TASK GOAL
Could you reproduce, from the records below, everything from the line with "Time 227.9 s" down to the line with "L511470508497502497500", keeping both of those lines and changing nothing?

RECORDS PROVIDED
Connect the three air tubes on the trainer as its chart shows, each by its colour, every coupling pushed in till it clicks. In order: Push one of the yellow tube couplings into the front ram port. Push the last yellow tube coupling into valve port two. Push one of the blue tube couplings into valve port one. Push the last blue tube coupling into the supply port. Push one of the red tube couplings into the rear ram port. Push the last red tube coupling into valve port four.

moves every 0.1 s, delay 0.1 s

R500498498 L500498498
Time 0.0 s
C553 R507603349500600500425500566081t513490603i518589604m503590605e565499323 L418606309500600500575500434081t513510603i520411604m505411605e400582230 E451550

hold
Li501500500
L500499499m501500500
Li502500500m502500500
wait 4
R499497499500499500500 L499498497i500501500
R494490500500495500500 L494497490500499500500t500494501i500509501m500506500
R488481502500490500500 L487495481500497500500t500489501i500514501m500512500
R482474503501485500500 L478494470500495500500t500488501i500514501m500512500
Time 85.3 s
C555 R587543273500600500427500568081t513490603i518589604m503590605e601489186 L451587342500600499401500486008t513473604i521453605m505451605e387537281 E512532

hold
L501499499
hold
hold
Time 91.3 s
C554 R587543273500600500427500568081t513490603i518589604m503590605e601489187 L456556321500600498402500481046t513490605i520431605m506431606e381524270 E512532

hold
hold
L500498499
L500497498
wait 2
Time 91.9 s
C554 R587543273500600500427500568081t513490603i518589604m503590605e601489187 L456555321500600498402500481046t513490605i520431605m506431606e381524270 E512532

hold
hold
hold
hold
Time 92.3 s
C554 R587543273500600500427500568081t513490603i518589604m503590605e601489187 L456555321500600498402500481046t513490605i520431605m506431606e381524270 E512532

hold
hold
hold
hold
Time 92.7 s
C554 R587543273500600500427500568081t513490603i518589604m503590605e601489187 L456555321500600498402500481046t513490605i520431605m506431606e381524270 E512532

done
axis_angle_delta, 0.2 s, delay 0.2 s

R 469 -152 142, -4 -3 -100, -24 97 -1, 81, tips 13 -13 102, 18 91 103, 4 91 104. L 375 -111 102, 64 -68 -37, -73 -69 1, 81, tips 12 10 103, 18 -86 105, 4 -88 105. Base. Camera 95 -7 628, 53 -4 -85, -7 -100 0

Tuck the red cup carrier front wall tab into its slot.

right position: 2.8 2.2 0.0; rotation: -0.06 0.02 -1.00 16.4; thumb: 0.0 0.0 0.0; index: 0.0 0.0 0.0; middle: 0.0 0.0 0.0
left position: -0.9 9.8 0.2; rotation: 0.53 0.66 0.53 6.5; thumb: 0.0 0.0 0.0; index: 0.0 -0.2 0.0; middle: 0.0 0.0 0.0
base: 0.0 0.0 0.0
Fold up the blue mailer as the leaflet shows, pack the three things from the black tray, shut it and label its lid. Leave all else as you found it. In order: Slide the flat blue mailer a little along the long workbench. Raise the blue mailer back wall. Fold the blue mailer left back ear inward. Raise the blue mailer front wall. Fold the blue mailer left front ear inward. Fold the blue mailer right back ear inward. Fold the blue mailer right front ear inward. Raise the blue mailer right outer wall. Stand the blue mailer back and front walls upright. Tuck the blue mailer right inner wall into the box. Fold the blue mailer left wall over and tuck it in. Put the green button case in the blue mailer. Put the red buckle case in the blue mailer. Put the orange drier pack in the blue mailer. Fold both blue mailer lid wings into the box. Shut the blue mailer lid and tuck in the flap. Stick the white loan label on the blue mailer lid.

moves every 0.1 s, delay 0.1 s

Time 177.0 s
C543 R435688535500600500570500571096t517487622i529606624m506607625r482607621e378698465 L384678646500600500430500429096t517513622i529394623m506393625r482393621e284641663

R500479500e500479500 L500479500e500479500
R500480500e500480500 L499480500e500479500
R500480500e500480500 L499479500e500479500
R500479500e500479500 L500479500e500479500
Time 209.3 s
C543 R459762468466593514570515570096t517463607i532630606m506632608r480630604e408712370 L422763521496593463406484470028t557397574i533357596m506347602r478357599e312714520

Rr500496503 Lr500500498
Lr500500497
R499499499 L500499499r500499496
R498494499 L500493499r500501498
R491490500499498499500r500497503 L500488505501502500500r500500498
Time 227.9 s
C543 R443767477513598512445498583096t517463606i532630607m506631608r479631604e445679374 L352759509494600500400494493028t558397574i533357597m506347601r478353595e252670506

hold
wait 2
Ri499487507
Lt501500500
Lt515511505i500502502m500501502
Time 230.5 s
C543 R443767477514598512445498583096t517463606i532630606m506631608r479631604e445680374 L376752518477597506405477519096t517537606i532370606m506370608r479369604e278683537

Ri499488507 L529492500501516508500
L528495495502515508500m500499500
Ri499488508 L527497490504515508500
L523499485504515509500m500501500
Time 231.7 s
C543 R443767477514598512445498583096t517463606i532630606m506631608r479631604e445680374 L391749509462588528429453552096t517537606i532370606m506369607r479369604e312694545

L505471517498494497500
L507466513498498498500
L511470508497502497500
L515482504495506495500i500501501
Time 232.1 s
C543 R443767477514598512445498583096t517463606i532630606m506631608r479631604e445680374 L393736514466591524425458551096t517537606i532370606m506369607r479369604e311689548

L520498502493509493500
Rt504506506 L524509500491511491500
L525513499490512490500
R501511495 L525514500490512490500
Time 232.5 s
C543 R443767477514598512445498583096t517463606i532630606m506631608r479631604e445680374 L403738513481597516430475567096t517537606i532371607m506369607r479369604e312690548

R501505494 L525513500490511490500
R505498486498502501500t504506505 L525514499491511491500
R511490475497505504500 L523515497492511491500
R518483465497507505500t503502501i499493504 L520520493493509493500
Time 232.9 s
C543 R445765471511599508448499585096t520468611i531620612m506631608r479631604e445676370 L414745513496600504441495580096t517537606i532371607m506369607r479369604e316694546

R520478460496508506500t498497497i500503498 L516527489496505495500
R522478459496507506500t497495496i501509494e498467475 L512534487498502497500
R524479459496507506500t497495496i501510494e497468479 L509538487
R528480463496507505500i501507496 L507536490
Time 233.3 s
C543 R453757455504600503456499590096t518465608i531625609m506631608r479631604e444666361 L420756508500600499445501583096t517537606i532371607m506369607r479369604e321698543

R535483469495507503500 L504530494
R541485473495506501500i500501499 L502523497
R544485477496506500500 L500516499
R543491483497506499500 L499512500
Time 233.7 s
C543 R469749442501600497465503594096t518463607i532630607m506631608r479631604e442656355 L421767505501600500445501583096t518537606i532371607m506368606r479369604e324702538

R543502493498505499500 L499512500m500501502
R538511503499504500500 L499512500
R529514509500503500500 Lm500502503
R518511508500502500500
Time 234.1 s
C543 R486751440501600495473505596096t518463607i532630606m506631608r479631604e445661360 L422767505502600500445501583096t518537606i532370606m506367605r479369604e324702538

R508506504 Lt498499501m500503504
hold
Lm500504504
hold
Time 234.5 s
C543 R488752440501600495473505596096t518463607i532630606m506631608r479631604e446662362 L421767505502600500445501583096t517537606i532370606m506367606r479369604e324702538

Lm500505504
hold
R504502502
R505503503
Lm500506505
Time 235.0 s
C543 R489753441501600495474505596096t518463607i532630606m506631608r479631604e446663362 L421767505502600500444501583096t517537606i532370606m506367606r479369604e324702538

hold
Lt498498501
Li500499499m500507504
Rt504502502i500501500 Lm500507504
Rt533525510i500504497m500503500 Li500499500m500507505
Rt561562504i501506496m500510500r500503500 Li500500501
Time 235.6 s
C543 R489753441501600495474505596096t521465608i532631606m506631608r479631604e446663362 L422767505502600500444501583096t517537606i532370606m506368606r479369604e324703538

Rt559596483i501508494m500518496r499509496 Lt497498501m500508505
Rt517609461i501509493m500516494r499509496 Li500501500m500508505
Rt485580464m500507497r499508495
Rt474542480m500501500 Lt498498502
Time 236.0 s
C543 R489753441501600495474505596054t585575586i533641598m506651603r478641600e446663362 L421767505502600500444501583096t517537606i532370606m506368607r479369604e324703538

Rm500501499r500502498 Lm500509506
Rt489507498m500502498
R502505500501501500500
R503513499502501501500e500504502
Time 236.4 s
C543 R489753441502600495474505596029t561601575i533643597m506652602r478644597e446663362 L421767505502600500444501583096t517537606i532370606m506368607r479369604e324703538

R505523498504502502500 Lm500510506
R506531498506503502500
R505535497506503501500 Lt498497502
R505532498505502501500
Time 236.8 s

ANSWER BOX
Time 227.9 s
C543 R443767477513598512445498583096t517463606i532630607m506631608r479631604e445679374 L352759509494600500400494493028t558397574i533357597m506347601r478353595e252670506

hold
wait 2
Ri499487507
Lt501500500
Lt515511505i500502502m500501502
Time 230.5 s
C543 R443767477514598512445498583096t517463606i532630606m506631608r479631604e445680374 L376752518477597506405477519096t517537606i532370606m506370608r479369604e278683537

Ri499488507 L529492500501516508500
L528495495502515508500m500499500
Ri499488508 L527497490504515508500
L523499485504515509500m500501500
Time 231.7 s
C543 R443767477514598512445498583096t517463606i532630606m506631608r479631604e445680374 L391749509462588528429453552096t517537606i532370606m506369607r479369604e312694545

L505471517498494497500
L507466513498498498500
L511470508497502497500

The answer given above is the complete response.